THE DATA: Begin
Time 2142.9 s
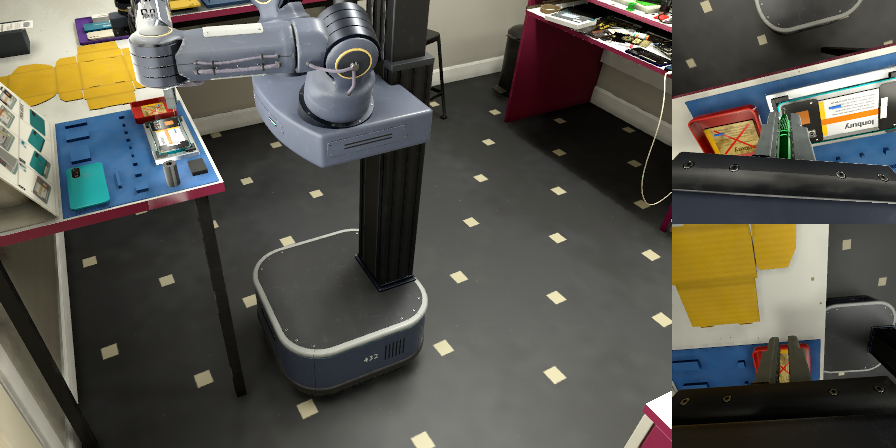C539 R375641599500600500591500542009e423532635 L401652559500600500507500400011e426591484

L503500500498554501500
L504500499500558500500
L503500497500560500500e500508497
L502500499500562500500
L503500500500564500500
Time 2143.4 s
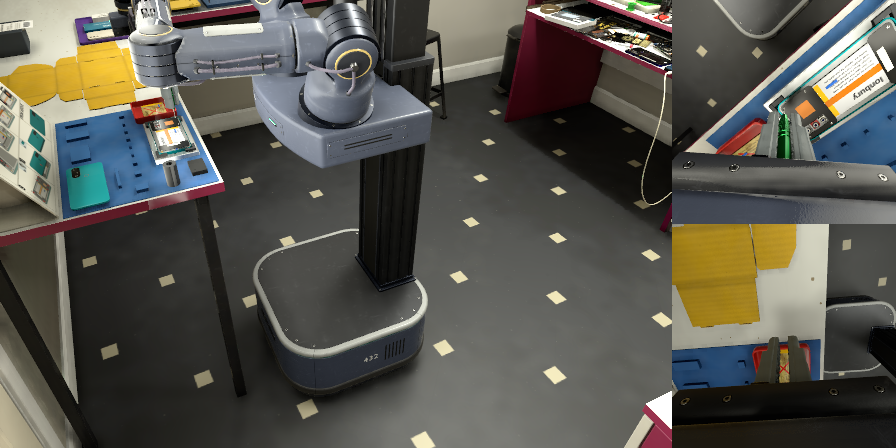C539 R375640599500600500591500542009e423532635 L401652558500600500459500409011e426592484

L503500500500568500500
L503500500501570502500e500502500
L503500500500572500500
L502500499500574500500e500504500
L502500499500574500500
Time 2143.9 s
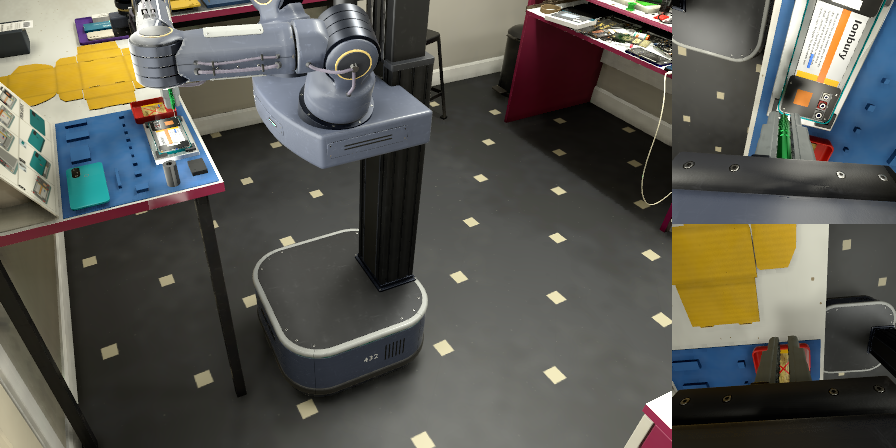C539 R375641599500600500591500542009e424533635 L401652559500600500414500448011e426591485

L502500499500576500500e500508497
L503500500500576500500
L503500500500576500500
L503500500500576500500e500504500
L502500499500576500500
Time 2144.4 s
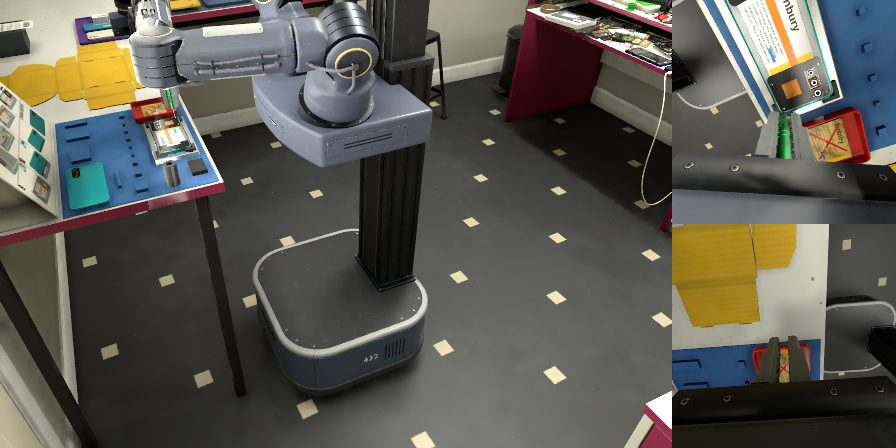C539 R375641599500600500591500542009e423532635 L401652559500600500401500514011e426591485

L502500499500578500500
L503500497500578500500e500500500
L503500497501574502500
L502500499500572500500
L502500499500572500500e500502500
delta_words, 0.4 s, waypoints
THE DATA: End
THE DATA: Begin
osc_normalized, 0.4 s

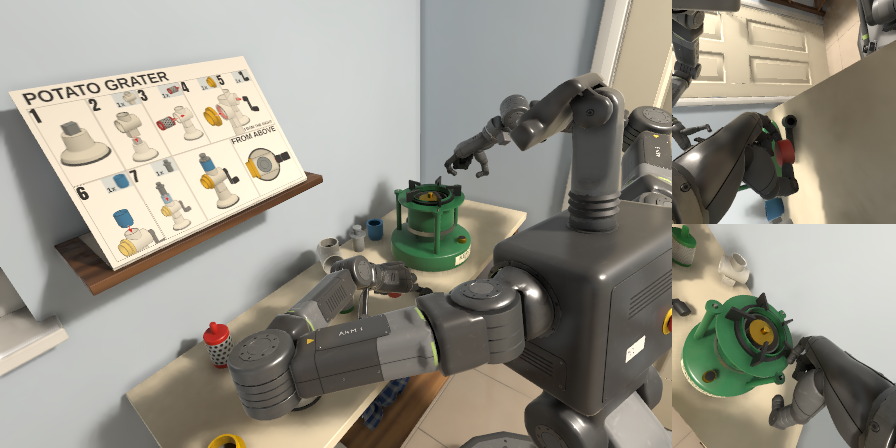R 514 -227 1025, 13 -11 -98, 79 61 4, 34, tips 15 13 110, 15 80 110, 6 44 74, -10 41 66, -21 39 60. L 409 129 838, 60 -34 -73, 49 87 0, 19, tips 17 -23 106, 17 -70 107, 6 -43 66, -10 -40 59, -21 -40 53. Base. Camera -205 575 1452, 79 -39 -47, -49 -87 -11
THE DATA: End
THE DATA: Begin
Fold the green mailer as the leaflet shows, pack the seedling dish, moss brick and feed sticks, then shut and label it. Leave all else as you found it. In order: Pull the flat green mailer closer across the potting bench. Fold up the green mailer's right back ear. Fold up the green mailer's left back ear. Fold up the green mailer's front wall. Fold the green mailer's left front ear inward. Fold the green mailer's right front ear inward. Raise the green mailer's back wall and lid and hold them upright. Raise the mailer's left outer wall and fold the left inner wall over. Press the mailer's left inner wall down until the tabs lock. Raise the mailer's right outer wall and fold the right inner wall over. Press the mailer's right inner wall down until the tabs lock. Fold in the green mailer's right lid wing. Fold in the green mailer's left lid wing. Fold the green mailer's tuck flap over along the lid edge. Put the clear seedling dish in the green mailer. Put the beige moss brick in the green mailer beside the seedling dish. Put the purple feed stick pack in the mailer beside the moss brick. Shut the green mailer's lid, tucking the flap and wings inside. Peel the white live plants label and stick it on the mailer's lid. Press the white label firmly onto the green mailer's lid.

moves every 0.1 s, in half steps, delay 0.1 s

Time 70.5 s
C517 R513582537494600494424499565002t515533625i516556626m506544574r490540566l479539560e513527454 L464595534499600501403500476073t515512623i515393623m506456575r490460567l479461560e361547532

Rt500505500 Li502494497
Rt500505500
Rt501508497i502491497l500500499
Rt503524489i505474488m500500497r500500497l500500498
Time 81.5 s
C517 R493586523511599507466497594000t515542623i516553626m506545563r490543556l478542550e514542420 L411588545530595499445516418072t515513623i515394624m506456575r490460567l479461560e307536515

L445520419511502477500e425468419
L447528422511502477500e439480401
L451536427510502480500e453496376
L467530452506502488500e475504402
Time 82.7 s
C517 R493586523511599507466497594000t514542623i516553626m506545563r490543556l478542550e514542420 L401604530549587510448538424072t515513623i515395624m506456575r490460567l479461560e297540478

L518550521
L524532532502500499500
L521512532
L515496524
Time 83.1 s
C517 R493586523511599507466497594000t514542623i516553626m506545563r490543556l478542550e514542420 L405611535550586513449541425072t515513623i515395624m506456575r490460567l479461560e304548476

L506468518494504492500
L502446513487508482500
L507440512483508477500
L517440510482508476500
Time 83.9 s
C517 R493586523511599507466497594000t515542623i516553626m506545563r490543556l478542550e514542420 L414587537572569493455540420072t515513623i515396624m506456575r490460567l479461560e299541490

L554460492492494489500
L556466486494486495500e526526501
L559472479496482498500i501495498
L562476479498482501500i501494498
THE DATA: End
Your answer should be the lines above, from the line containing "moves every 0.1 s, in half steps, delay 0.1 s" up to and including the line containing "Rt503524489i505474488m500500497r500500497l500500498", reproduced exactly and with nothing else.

moves every 0.1 s, in half steps, delay 0.1 s

Time 70.5 s
C517 R513582537494600494424499565002t515533625i516556626m506544574r490540566l479539560e513527454 L464595534499600501403500476073t515512623i515393623m506456575r490460567l479461560e361547532

Rt500505500 Li502494497
Rt500505500
Rt501508497i502491497l500500499
Rt503524489i505474488m500500497r500500497l500500498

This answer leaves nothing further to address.